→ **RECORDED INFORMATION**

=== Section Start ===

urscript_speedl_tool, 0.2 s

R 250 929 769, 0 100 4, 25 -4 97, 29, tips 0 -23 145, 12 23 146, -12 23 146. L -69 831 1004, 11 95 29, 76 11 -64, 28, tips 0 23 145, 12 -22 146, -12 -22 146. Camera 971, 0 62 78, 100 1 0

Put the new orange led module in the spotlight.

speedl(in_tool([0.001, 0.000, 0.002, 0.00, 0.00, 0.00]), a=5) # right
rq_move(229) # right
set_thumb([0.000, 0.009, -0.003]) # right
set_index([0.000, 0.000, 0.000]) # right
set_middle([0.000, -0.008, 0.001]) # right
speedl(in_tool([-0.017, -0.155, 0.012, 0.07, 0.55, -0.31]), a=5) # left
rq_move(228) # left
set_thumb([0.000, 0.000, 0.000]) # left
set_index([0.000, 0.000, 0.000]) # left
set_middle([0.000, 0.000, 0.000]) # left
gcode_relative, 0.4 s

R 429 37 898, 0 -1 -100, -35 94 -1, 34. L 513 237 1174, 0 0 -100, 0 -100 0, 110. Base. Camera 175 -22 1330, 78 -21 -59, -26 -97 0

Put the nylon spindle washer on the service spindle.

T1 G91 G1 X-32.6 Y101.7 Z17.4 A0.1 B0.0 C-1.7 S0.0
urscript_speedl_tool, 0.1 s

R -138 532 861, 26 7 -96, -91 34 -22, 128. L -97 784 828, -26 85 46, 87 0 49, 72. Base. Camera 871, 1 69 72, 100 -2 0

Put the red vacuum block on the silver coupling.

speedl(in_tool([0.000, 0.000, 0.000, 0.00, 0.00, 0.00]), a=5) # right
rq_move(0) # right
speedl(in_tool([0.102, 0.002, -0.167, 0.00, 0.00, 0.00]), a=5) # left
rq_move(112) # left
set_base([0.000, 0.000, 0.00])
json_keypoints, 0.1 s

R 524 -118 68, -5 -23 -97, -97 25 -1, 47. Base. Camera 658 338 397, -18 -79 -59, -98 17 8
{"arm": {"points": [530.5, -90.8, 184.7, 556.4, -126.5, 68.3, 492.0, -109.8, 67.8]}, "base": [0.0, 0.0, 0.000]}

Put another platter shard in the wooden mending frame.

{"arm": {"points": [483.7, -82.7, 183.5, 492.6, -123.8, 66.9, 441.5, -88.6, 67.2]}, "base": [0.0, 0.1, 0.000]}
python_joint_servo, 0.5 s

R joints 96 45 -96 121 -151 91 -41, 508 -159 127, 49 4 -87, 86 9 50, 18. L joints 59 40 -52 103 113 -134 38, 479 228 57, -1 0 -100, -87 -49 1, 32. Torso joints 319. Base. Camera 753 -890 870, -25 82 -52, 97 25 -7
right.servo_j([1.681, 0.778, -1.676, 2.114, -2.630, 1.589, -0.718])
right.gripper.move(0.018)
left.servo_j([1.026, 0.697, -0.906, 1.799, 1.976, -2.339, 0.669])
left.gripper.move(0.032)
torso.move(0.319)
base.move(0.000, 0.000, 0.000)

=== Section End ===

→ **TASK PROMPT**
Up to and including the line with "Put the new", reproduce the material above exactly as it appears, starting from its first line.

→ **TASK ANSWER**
urscript_speedl_tool, 0.2 s

R 250 929 769, 0 100 4, 25 -4 97, 29, tips 0 -23 145, 12 23 146, -12 23 146. L -69 831 1004, 11 95 29, 76 11 -64, 28, tips 0 23 145, 12 -22 146, -12 -22 146. Camera 971, 0 62 78, 100 1 0

Put the new orange led module in the spotlight.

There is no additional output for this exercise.